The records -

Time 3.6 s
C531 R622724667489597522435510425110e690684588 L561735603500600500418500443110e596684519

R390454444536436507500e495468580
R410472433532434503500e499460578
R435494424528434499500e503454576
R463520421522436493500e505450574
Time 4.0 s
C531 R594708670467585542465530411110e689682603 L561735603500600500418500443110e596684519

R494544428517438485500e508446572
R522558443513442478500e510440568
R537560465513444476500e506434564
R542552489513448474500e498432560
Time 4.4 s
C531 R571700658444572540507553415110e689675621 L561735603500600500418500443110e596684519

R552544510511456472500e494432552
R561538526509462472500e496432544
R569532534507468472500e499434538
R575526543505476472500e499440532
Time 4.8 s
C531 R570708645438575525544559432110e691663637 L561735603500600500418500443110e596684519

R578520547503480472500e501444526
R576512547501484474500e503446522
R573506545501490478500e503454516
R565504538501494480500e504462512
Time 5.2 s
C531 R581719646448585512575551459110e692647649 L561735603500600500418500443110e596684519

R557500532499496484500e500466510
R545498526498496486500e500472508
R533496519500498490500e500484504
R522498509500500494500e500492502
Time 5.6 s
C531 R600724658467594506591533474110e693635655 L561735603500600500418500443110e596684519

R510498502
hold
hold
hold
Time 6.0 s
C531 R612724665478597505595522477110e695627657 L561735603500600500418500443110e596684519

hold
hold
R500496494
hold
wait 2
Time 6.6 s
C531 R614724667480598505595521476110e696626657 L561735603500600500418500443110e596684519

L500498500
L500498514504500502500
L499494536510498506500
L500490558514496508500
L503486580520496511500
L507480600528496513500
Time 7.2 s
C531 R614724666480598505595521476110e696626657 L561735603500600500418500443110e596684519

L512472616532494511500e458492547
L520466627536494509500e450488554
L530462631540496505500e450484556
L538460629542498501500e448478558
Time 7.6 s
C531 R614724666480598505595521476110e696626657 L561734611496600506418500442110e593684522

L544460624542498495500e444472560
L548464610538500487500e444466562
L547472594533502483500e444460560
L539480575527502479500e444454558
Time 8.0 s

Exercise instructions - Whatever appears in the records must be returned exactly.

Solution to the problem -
Time 3.6 s
C531 R622724667489597522435510425110e690684588 L561735603500600500418500443110e596684519

R390454444536436507500e495468580
R410472433532434503500e499460578
R435494424528434499500e503454576
R463520421522436493500e505450574
Time 4.0 s
C531 R594708670467585542465530411110e689682603 L561735603500600500418500443110e596684519

R494544428517438485500e508446572
R522558443513442478500e510440568
R537560465513444476500e506434564
R542552489513448474500e498432560
Time 4.4 s
C531 R571700658444572540507553415110e689675621 L561735603500600500418500443110e596684519

R552544510511456472500e494432552
R561538526509462472500e496432544
R569532534507468472500e499434538
R575526543505476472500e499440532
Time 4.8 s
C531 R570708645438575525544559432110e691663637 L561735603500600500418500443110e596684519

R578520547503480472500e501444526
R576512547501484474500e503446522
R573506545501490478500e503454516
R565504538501494480500e504462512
Time 5.2 s
C531 R581719646448585512575551459110e692647649 L561735603500600500418500443110e596684519

R557500532499496484500e500466510
R545498526498496486500e500472508
R533496519500498490500e500484504
R522498509500500494500e500492502
Time 5.6 s
C531 R600724658467594506591533474110e693635655 L561735603500600500418500443110e596684519

R510498502
hold
hold
hold
Time 6.0 s
C531 R612724665478597505595522477110e695627657 L561735603500600500418500443110e596684519

hold
hold
R500496494
hold
wait 2
Time 6.6 s
C531 R614724667480598505595521476110e696626657 L561735603500600500418500443110e596684519

L500498500
L500498514504500502500
L499494536510498506500
L500490558514496508500
L503486580520496511500
L507480600528496513500
Time 7.2 s
C531 R614724666480598505595521476110e696626657 L561735603500600500418500443110e596684519

L512472616532494511500e458492547
L520466627536494509500e450488554
L530462631540496505500e450484556
L538460629542498501500e448478558
Time 7.6 s
C531 R614724666480598505595521476110e696626657 L561734611496600506418500442110e593684522

L544460624542498495500e444472560
L548464610538500487500e444466562
L547472594533502483500e444460560
L539480575527502479500e444454558
Time 8.0 s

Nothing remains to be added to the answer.